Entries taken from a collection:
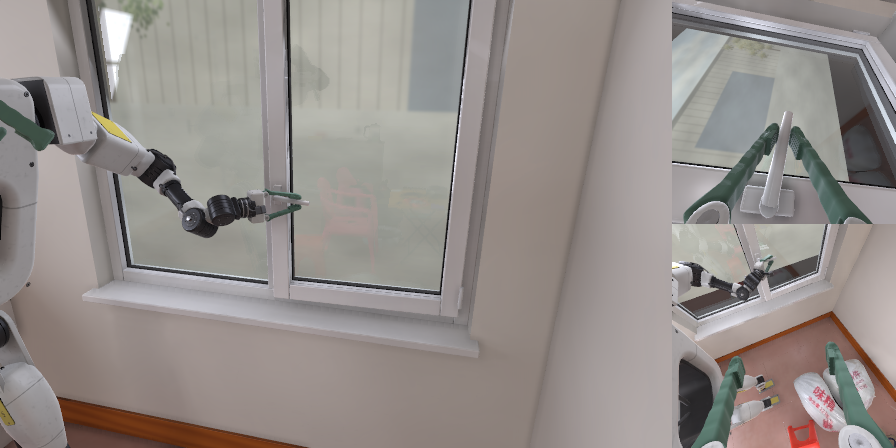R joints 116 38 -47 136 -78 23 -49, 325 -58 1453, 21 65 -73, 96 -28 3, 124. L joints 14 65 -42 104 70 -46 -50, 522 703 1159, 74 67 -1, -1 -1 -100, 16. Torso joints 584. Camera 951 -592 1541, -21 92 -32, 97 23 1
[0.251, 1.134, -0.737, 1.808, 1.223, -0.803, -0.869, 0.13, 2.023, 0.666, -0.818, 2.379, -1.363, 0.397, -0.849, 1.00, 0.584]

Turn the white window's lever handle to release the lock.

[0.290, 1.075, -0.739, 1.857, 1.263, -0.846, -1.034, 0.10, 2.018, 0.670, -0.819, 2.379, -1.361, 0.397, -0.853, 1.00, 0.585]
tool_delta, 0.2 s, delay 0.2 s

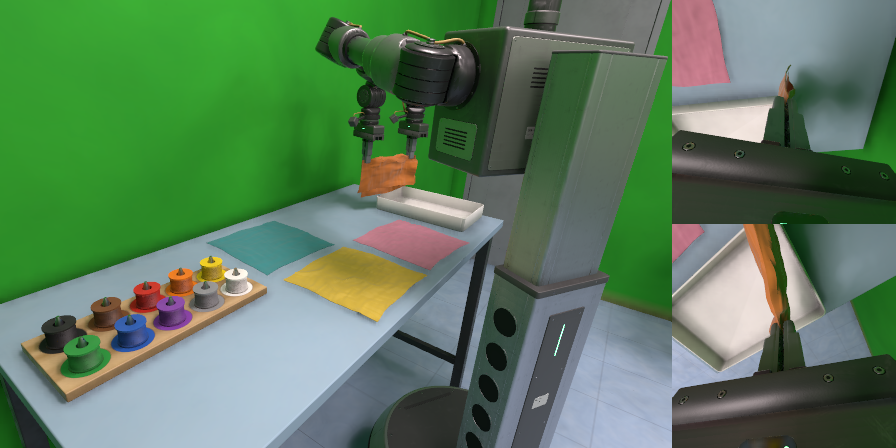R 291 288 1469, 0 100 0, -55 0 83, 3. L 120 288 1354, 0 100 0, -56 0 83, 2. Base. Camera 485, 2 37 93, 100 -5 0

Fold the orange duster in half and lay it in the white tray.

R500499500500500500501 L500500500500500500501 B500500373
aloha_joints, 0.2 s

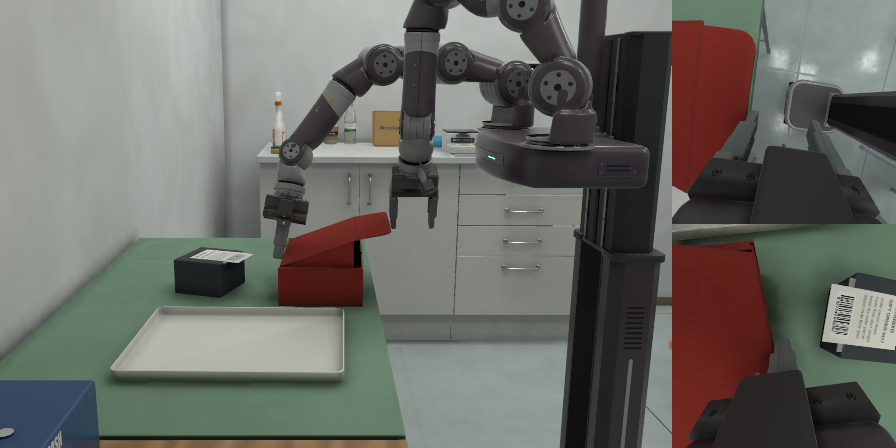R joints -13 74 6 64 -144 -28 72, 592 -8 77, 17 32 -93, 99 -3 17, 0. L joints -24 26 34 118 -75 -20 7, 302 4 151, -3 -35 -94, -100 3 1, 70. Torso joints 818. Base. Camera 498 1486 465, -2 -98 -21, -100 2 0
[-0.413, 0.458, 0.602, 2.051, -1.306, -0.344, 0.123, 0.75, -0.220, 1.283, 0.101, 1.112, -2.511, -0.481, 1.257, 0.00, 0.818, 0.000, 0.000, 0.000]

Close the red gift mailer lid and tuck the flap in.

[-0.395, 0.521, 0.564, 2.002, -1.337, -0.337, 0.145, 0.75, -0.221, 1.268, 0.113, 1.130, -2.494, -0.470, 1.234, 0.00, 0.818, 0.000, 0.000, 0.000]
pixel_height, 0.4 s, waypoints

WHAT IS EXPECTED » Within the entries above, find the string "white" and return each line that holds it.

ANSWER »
Turn the white window's lever handle to release the lock.
Fold the orange duster in half and lay it in the white tray.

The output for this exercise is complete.